Politicians, regulators and universities such as Goldsmiths are in danger of fanning the flames of antisemitism by wielding its threat to silence – and, in the case of the government, to criminalise – pro-Palestinian voices. It is hardly a coincidence that the Goldsmiths action plan will review its protest guidance or that the college has just announced its intention to revise its code of conduct to clamp down on “negative behaviours”.

Weaponising antisemitism risks replicating the very problem it seeks to highlight: the essentialising and stereotyping of Jewish people. For example, while Keir Starmer saw evidence of antisemitism in the decision of Birmingham’s Safety Advisory Group to ban Maccabi Tel Aviv fans from their club’s European football fixture against Aston Villa this evening, the real reason for the decision was Maccabi fans’ track record of violent behaviour and abuse of Palestinians. Indeed, holding all Jewish people collectively responsible for the actions of the Israeli state is widely seen to be a key feature of antisemitism.
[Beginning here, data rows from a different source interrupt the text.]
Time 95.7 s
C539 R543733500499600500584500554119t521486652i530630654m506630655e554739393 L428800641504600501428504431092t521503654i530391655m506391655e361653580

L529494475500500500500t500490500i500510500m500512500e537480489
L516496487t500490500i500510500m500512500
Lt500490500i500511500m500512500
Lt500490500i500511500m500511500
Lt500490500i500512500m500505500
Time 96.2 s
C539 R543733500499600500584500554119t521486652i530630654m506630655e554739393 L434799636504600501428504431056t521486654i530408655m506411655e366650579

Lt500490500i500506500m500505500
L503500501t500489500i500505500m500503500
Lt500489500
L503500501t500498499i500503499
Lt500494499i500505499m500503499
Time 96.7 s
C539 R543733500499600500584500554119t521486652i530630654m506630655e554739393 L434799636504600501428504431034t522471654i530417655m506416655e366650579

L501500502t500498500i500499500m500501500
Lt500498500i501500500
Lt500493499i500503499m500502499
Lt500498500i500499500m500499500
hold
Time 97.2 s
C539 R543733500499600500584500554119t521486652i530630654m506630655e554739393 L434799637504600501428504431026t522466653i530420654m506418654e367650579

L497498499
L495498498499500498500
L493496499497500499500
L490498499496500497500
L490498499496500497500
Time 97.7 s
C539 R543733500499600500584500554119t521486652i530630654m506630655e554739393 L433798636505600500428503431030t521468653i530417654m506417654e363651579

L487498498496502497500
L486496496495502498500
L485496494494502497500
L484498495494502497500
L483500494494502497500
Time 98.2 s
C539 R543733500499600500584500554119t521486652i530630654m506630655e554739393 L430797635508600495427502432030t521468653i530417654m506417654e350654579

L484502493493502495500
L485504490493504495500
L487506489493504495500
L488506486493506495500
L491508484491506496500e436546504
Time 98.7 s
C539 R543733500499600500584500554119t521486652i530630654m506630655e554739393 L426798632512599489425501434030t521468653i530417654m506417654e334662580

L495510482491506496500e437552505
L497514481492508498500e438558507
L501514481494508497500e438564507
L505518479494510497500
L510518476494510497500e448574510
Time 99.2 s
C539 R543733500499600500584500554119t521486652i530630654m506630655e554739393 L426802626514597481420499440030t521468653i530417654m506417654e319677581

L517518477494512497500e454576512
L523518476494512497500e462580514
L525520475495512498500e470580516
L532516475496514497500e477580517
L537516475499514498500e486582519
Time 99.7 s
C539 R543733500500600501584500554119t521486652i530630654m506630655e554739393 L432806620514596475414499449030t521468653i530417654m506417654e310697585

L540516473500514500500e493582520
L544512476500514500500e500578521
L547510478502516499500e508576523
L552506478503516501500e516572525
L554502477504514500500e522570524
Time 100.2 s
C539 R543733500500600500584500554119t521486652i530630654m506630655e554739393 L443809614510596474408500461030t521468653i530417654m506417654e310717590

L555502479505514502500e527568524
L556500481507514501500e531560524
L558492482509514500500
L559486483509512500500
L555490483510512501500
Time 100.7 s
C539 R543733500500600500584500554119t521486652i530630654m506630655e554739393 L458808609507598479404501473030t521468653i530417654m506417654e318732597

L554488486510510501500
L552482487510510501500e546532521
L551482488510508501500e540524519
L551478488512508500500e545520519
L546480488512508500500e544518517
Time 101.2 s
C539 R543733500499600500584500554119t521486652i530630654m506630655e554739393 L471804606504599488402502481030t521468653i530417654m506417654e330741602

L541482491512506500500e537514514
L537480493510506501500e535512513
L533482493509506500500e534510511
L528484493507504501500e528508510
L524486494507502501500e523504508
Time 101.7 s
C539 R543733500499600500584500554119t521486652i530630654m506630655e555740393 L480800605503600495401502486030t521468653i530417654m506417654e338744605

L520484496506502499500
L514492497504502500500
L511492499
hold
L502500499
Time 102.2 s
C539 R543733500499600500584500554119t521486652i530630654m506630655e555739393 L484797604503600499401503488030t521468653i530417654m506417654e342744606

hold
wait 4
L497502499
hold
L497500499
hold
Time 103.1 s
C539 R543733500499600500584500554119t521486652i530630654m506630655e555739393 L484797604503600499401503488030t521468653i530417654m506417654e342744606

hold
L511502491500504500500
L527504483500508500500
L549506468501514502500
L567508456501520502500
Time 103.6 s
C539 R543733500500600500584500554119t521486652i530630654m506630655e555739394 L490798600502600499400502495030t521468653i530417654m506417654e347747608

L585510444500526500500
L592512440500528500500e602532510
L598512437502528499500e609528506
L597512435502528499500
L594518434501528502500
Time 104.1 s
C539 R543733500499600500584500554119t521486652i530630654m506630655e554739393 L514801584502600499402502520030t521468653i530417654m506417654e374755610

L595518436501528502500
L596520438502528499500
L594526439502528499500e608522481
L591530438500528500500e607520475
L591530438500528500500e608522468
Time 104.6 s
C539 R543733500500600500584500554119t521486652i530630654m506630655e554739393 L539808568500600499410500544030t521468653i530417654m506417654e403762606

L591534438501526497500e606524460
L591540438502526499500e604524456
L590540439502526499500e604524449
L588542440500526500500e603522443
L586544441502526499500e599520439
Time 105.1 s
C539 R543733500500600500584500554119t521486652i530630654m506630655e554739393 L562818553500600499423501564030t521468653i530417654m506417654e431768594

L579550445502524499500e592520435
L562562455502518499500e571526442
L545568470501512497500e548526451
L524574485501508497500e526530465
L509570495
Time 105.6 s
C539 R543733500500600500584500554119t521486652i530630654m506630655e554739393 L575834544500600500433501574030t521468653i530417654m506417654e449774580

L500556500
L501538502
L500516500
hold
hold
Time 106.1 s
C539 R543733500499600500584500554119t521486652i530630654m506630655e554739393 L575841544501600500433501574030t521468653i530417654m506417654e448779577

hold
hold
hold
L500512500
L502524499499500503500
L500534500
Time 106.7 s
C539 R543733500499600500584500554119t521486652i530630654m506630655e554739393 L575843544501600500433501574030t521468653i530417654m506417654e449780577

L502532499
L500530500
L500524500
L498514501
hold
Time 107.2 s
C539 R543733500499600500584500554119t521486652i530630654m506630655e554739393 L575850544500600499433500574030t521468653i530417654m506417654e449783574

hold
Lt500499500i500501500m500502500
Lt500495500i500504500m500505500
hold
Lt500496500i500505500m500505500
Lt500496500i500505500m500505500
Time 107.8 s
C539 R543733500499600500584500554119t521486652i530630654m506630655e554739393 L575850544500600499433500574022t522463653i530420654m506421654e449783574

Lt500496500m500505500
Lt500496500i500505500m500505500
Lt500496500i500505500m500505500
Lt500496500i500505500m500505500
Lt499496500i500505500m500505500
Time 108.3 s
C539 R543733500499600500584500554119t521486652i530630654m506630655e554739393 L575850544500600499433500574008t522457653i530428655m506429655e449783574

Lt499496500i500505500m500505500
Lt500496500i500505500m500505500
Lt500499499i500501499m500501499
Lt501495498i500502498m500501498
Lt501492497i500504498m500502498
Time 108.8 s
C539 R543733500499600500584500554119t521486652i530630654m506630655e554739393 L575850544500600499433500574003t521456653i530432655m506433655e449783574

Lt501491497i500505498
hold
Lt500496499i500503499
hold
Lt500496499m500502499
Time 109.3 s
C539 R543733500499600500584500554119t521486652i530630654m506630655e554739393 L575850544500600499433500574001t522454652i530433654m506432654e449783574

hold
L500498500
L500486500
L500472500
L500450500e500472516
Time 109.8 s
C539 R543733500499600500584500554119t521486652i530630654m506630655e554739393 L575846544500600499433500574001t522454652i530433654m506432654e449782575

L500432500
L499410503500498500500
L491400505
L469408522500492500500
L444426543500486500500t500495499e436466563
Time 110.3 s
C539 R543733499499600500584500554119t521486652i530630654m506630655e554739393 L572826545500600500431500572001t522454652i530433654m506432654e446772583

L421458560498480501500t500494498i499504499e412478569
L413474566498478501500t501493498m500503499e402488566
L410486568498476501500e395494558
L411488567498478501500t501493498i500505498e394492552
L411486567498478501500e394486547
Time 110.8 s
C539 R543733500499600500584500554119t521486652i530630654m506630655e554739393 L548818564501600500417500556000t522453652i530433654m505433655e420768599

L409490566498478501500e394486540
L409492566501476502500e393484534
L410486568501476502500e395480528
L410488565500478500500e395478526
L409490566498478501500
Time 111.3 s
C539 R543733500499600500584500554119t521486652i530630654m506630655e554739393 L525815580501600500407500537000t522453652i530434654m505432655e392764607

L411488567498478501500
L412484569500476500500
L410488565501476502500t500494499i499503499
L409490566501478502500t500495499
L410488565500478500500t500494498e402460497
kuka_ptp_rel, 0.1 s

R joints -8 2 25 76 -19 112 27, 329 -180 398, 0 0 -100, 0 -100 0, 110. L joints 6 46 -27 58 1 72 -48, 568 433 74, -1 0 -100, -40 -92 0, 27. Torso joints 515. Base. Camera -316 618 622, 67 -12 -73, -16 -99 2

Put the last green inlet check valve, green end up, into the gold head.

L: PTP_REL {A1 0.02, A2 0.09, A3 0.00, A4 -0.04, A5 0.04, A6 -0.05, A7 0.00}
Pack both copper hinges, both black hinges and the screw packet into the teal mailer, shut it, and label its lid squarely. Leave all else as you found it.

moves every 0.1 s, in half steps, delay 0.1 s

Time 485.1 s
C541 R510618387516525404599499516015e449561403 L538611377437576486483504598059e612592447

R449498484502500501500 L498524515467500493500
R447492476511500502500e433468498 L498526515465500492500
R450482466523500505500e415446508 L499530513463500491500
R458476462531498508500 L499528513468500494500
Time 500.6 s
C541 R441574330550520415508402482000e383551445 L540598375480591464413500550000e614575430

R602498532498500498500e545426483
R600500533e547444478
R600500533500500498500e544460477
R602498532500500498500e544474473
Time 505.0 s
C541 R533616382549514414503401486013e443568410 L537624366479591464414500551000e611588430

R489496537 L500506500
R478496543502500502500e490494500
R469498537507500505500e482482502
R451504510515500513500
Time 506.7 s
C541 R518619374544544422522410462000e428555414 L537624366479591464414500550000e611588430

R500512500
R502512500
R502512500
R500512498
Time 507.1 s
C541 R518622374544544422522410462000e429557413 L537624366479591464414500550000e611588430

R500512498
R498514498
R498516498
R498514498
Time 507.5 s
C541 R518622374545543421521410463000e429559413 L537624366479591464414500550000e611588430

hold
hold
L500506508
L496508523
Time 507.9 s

This weaponisation of antisemitism also plays into the hands of political forces keen on denying and deflecting attention away from the genocidal violence inflicted by Israel on Palestinians in Gaza and the West Bank. This is one element in a very long history of UK complicity in Palestinian dispossession that undermines the very real need to combat hate crimes and real antisemitism.

Effective action plans to challenge antisemitism can’t be demanded by prime ministers or vice-chancellors. They require considered, inclusive and proportionate measures based on the participation of the diverse voices of those most immediately affected.

The Jewish community doesn’t speak with one voice. But it seems that only one part of the community – the part most closely supportive of Israel’s actions – is currently being listened to.

Michael Rosen is professor of children’s literature, Catherine Rottenberg is professor in the Department of Media, Communications and Cultural Studies and Des Freedman is professor of media and communication studies, all at Goldsmith’s, University of London.